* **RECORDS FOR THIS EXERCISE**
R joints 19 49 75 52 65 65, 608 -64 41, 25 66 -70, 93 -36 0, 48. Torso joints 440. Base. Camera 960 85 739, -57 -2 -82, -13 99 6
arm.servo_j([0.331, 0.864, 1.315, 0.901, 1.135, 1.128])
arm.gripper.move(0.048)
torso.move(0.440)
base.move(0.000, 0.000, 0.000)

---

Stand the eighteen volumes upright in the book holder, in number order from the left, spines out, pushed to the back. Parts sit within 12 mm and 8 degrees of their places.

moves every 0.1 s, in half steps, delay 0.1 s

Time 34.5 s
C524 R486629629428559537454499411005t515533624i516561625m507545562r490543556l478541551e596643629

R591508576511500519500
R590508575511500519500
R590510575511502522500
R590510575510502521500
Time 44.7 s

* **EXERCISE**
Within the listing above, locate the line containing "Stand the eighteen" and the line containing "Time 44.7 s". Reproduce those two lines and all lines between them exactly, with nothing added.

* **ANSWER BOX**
Stand the eighteen volumes upright in the book holder, in number order from the left, spines out, pushed to the back. Parts sit within 12 mm and 8 degrees of their places.

moves every 0.1 s, in half steps, delay 0.1 s

Time 34.5 s
C524 R486629629428559537454499411005t515533624i516561625m507545562r490543556l478541551e596643629

R591508576511500519500
R590508575511500519500
R590510575511502522500
R590510575510502521500
Time 44.7 s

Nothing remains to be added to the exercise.